ディザスタリカバリ環境の構築、複数サイト方式とクラウド利用方式を比較する備えがあり過ぎても困る

適切なディザスタリカバリ(DR)の選択には、コスト、目標復旧時間(RTO)、専門知識の有無が重要だ。慎重に分析した結果、クラウドが最適と考える企業もあるだろう。

2017年04月05日 15時00分 公開
[Jim O'ReillyTechTarget]
DR対策では「最悪を考える」とどうしても過剰投資になりやすい

 ディザスタリカバリ(DR)は、スムーズで高速な対応を必要とする。それは火災や洪水、ランサムウェアなどが原因でシステムが停止した場合、1時間当たりの損失があまりに大きいからだ。それ故に企業はいつまでも一昔前のDR手法に頼っているわけにはいかない。

 新しいDRの導入を検討するとき、対象をプロプライエタリなレガシーシステムと、オープン技術ベースの最近の製品とに分けて考える必要がある。オープン技術ベースの環境であれば、クラウドをリカバリーサイトとして活用し、強力なDR対策を実現できる。

 一般的なDR手法の1つに、ワークロードを実行するためのサイトを複数構築するという方法がある。1つのサイトがダウンしても、別のサイトでワークロードを再開できるようにするという考え方だ。サイトを遠隔地に分散させれば、この方法はうまくいく。

 このDR手法の問題点はコストだ。追加のプラットフォームが必要となるからだ。基幹系のワークロードだけを保護するのか、全てのジョブストリームをミラーリングするのかによっても異なるが、コストは50~100%ほど増加する可能性がある。管理スタッフの増員の他、設備の追加、電気や水道などのインフラ費用の増大も覚悟しなければならない。ハードウェアとソフトウェアがセミカスタマイズしたプロプライエタリな要素で構成されるレガシーシステムにおいては、こうしたマルチサイトを使ったDRが一般的だ。

 レガシーシステムのDRには、データのバックアップという方法もある。通常はテープへのバックアップとなる。データをテープにコピーするのは比較的楽な作業だ。ただし代替ハードウェアをすぐに利用できるか、物理的に調達しなければならないかによって、復旧時間には数時間から数日の幅が生じる。なおテープではなくクラウドへのバックアップは、一部のCOTS環境にも適した方法だ。

クラウドを活用

 DRに関しては、オープン技術ベースの環境の方がはるかに楽だ。クラウドを活用すればいいからだ。大半のアプリケーションを仮想インスタンスで実行できるので、社内クラウドやクラスタはパブリッククラウドの新しいインスタンスセットでワークロードを再構成できる。

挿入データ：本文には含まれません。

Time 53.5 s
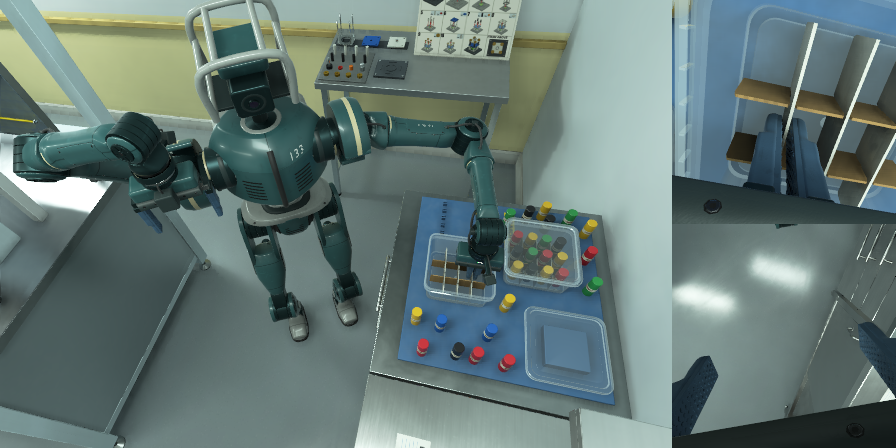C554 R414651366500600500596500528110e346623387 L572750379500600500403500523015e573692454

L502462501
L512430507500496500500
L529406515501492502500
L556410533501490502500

 DRにクラウドを活用する方法は幾つかある。1つは、クラウドバースティングを使用し、過剰なワークロードを自動的にクラウドに移行させるという方法だ。本稿では、クラウドバースティングにおけるデータ配置の問題については詳しく取り上げない。短い目標復旧時間(RTO)を実現するには、適正なデータ配置が不可欠であるという点だけ述べておく。

 他に、エンドポイントのバックアップという手法もある。最近のデータやインスタンスイメージのコピーをパブリッククラウドに保存し、災害時に起動できるよう準備を整えておくという方法だ。パブリッククラウドでは、復旧用のインスタンスをアクティブにしておく必要はない。インスタンスは数分で構築でき、料金は実行回数に応じて発生する。「Docker」コンテナはハイパーバイザーインスタンスよりもはるかに高速に起動できるので、RTOの点で好ましい。

 クラウド環境に適したバックアップツールは豊富にある。問題はリカバリーできるかどうかだ。バックアップがあったとしても、リカバリーはそう簡単ではない。適切なファイルを適切な場所に配置し、適切な連係を構築するのは、注意を要する作業だ。10年に1回くらいの頻度でこの問題に直面するIT部門にとっては、なおさらだろう。